One bill is a revised Voting Rights Act to protect minority voting rights. The VRA, as it is known, is needed to fix the Supreme Court’s 2013 Shelby County decision invalidating the central pillar of the Voting Rights Act of 1965: A requirement that states and localities with a history of voting discrimination receive approval from the Justice Department before enacting changes in election laws that might restrict minority access to the ballot. 

Democratic-backed electoral reforms would make absentee voting easier

The other measure — H.R. 1 and its Senate version, S.1 — is far-reaching. It requires every state to provide online, automatic, and same-day voter registration; ensure at least 15 days of early voting; grant all voters access to no-excuse absentee ballots that are postage free; position drop boxes where ballots can be returned; end gerrymandering by insisting that every state set up independent bodies to draw congressional districts; establish a public financing system for congressional elections; enact safeguards against foreign entities interfering in American elections; and require disclosure of dark money in campaign spending to end the appalling consequences of the Supreme Court’s Citizens United ruling.

Senate Minority Leader Mitch McConnell

The House is expected to pass H.R. 1 by early March. It faces a certain filibuster in the Senate. Senate Minority Leader Mitch McConnell has attacked the reform package as a ”power grab” and a “radical, half-baked socialist proposal.” McConnell has failed to explain how a measure to advance democracy by ensuring “one person, one vote” is socialist, but logic has never stood in the way of a good slur. The Kentuckian and many of his Republican colleagues in the upper chamber may be reluctant to filibuster the VRA for fear that Democrats would label them racists in the mold of old-time southern segregationist senators who used the filibuster to forestall civil rights legislation in the middle of the last century. But, no one doubts Republicans’ desire to prevent the enactment of the comprehensive extension of democratic reforms.

Stacey Abrams

For Democrats, the stakes are high for two reasons. First, passage of these laws guarantees younger and more diverse voters will have access to the ballot. Democrats in a number of battleground states — Stacey Abrams in Georgia most famously, but not exclusively — have labored heroically to register new voters, and Democrats have promised in recent years to fight for voting reform. Progressives are exerting pressure on congressional Democrats to end the filibuster and pass the measures. Senator Jeff Merkley of Oregon, the lead sponsor of the Senate version of H.R. 1, said, “Our grass roots will not accept the notion that we had good intentions, but we just failed.” Second, revived Republican attempts to push new state laws restricting the vote, based on Donald Trump’s discredited claims of election fraud last November, give renewed urgency to enact national standards to prevent GOP machinations in the states. According to the Brennan Center for Justice, state legislators have filed 106 bills to make it more difficult to cast a ballot.
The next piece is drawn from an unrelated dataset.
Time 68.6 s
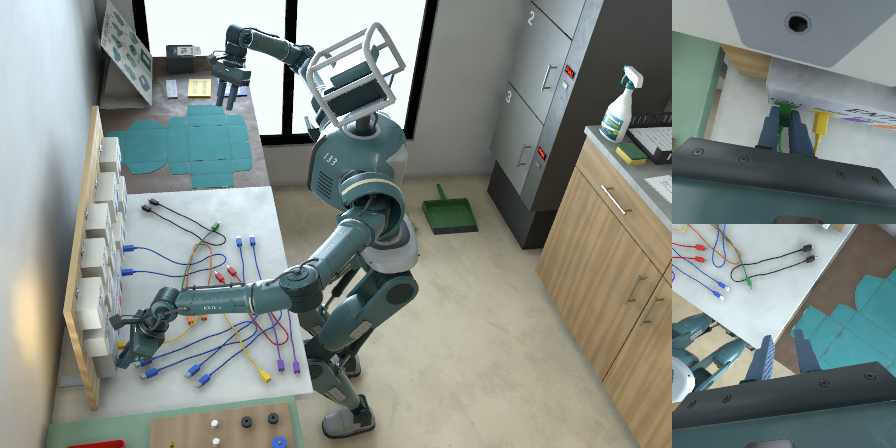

A sampling of these laws suggests how far Republicans are prepared to go to prevent fellow Americans from exercising their constitutional right to vote. In three states, bills would eliminate no-excuse absentee voting. Measures in Arizona and New Jersey would allow election officials to remove voters from registration lists. Several states are considering more burdensome signature matching requirements and increasing poll-watcher access. Bills in 10 states would impose more stringent voter ID requirements, including eliminating the use of student IDs. Other measures make voter registration more difficult. The number of ways in which Republican state legislatures can restrict voting appear virtually limitless.

Republicans are not shy in confessing their goals. Brian Robinson, a Republican political consultant in Atlanta, said, “The overall purpose of these reforms is to restore faith in our election systems…. That’s not to say that it was a giant failure; that’s to say that faith has been diminished.” In other words, Robinson would prevent some people — mostly minorities — from voting so that the faith of other people — mostly White — can be restored in an election system that works well but has been undermined by the lies of Republicans. Got that?
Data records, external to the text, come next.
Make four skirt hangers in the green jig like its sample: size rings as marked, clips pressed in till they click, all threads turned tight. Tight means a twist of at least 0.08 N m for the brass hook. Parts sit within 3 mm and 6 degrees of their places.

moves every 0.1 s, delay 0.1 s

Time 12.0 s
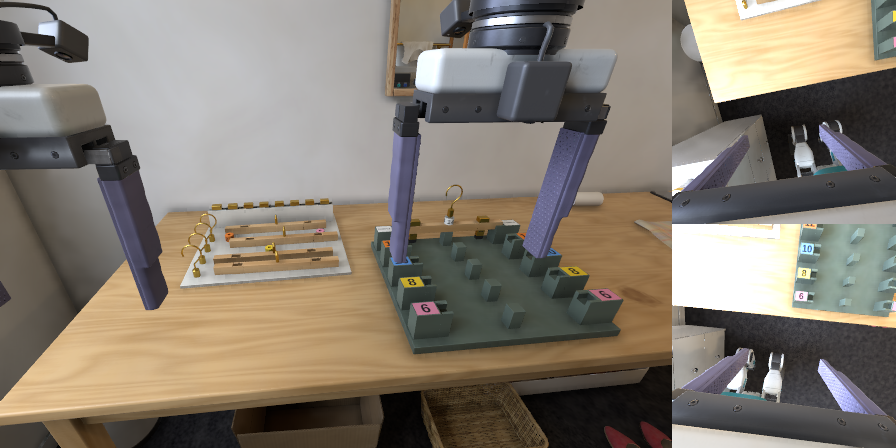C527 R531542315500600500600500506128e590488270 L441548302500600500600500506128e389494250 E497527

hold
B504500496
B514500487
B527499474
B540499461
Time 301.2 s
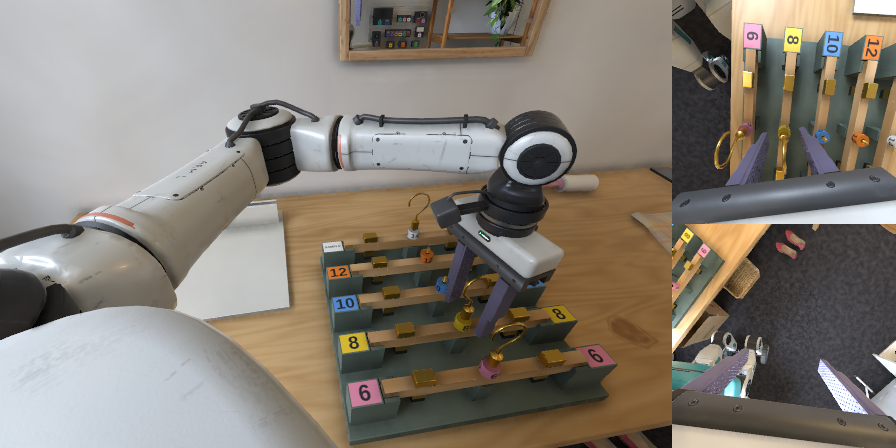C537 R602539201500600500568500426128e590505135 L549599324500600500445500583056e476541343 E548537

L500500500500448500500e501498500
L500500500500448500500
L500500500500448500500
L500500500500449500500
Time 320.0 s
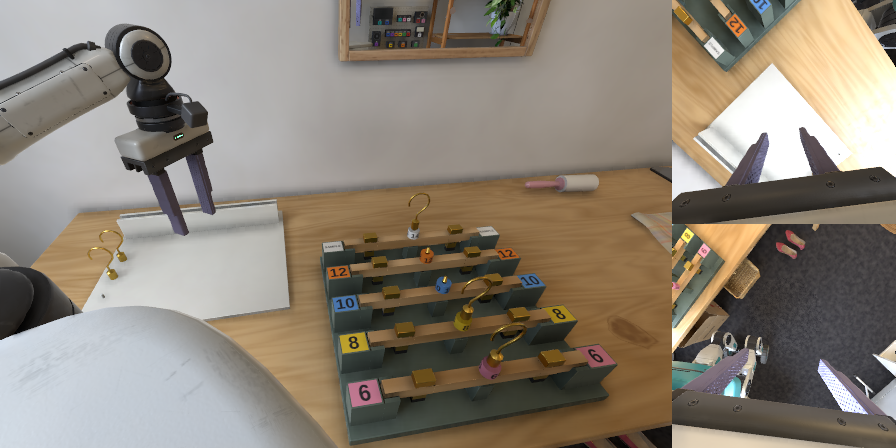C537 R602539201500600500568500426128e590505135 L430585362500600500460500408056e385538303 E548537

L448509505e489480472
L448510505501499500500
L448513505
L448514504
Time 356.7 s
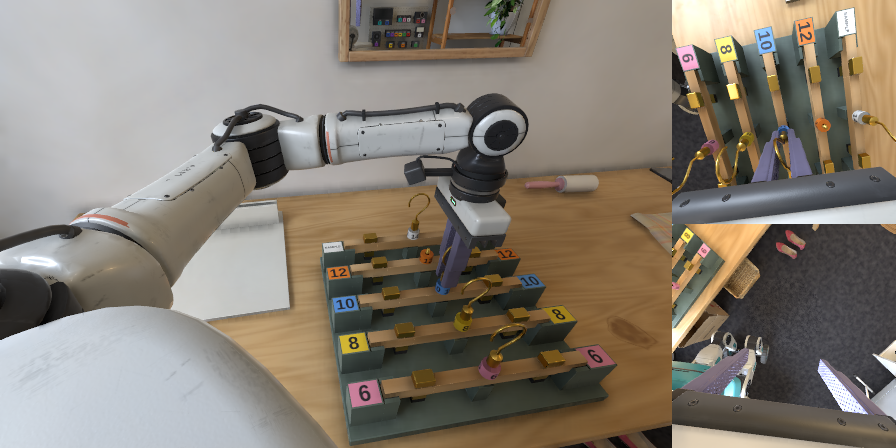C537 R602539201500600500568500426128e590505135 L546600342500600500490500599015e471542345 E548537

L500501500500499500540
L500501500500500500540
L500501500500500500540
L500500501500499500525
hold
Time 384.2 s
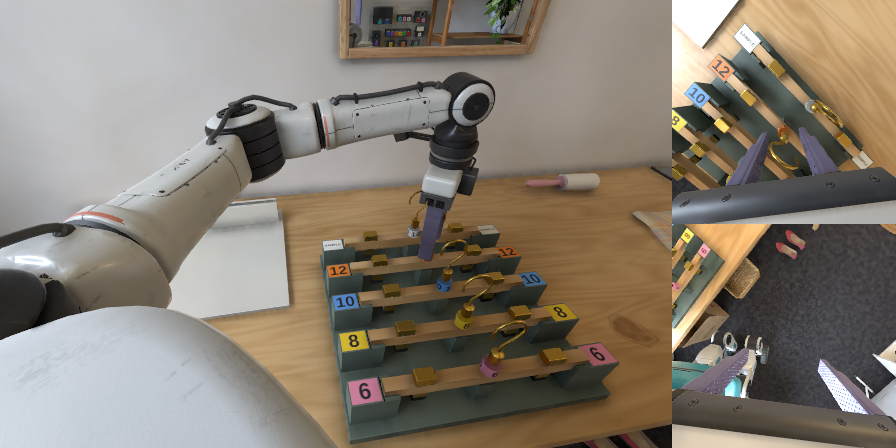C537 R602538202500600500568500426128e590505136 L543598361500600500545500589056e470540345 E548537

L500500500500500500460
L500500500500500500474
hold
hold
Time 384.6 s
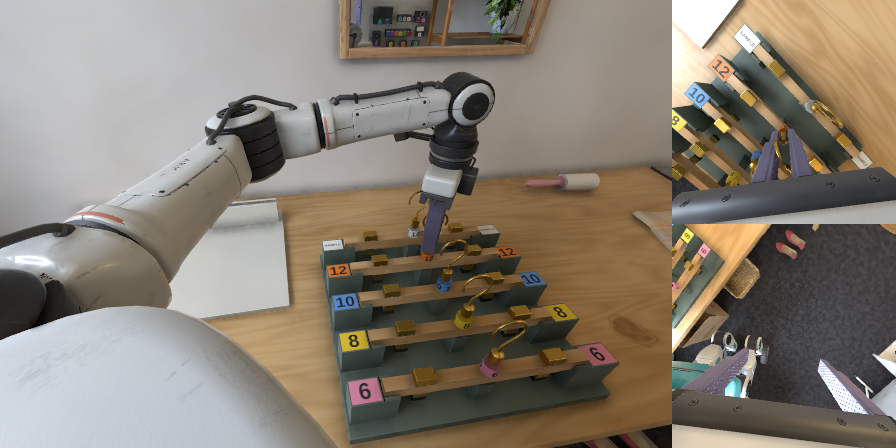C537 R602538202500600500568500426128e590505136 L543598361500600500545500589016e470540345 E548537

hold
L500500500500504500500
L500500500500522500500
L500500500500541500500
Many Republicans recognize reality: The party appeals to a segment of the population that rapidly is becoming a minority of the voting population. In addition, the GOP promotes an agenda that amounts to socialism for the rich, capitalism for the poor. The appeal of such a program is problematic, and it will become even more precarious if President Joe Biden enacts a substantial chunk of his agenda. If he succeeds, he stands a good chance of winning back many working-class Trump voters, further weakening the Republican party.

The only way Republicans can win national elections in such an environment is to maximize the ability of their supporters to vote and minimize the likelihood that their opponents cast ballots. As Alice O’Lenick, an election official in Georgia, “[Republicans] don’t have to change all of [the laws], but they have got to change the major parts of them so we at least have a shot at winning.”

Instead of developing a party program to appeal to a wide spectrum of the electorate, Republicans would rather use their power in state legislatures to enact legislation limiting voting rights. Democrats must block the Republicans’ nefarious ploy by eliminating the filibuster and passing comprehensive national voting standards. The health of American democracy depends on it.